Avec son «œil bionique», Claude espère revoir assez «pour se rebalader dans les champs» (VIDÉOS)
Second Sight

Ça lui est "tombé dessus" à 18 ans. "Au moment où je passais mon permis", se souvient Claude. "Ça", c'est une rétinite pigmentaire, une maladie génétique rare, qui fait progressivement baisser la vue jusqu'à devenir aveugle. A l'aube de ses 50 ans, Claude, agriculteur tout juste retraité qui souhaite rester anonyme, a donc dû s'habituer au noir complet après avoir composé quasiment toute sa vie avec une vision défaillante.

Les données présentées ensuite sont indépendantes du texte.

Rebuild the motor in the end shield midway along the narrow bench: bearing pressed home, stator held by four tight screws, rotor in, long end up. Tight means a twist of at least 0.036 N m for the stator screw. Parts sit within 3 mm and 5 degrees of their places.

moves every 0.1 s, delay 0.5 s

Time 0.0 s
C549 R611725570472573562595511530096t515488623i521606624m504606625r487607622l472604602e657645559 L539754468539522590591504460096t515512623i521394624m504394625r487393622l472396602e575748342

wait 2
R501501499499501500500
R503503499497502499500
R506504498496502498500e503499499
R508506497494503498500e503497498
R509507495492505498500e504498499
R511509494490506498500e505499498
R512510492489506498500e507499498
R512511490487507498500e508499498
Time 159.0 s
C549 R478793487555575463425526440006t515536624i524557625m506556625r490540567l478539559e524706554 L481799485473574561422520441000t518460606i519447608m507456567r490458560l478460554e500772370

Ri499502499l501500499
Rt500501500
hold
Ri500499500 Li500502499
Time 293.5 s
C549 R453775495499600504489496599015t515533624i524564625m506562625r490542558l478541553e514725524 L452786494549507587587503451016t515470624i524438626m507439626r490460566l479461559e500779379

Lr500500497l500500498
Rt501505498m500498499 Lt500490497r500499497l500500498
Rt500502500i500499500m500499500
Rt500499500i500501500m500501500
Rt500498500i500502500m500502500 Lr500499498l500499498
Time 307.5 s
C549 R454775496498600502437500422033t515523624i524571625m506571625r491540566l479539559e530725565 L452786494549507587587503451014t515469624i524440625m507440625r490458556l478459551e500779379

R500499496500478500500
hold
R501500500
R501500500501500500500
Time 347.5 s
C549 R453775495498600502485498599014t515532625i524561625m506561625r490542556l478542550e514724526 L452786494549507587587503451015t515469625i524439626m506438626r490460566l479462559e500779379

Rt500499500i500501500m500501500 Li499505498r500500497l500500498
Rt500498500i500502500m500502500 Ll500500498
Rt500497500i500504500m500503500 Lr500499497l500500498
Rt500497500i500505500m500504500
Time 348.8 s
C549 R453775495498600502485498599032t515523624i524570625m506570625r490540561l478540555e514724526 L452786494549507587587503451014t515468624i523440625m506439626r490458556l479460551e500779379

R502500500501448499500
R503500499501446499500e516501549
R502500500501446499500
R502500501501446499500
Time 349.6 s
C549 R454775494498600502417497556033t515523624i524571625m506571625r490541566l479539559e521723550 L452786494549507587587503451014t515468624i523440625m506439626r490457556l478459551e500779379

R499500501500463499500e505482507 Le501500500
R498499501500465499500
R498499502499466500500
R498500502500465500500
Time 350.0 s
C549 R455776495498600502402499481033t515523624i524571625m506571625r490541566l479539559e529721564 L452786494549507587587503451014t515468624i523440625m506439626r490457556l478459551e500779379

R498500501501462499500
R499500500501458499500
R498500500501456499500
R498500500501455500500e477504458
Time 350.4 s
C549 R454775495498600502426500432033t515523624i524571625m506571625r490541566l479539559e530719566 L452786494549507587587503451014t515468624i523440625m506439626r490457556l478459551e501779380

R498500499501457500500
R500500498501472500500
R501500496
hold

Si avec le soutien de sa femme et de ses enfants, Claude a toujours réussi à se débrouiller - il a toujours travaillé - la cécité complète lui à fait perdre en autonomie. Une indépendance qu'il aimerait retrouver, du moins, suffisamment pour "se dépasser" et pouvoir à nouveau "se balader dans les champs", confie-t-il pudiquement, lorsque nous le rencontrons à l'Institut de la vision à Paris. Cet espoir n'est pas tout à fait vain. Car depuis novembre 2014, Claude, porte de drôles de lunettes sur le bout du nez. Il y a quelques mois, il a en effet subi une opération pour recevoir un "œil bionique".

Bien loin de Terminator

L'expression renvoie aux fantasmes les plus fous. Et pourtant, nous ne sommes pas dans un film de science fiction et Claude n'a rien d'un Terminator. La prothèse Argus II que porte cet homme réservé est un implant rétinien développé par Second Sight. Cette société américaine travaille depuis 1998 au développement et à l'amélioration de ces prothèses qui permettent de rendre la vue aux personnes atteintes de rétinite pigmentaire.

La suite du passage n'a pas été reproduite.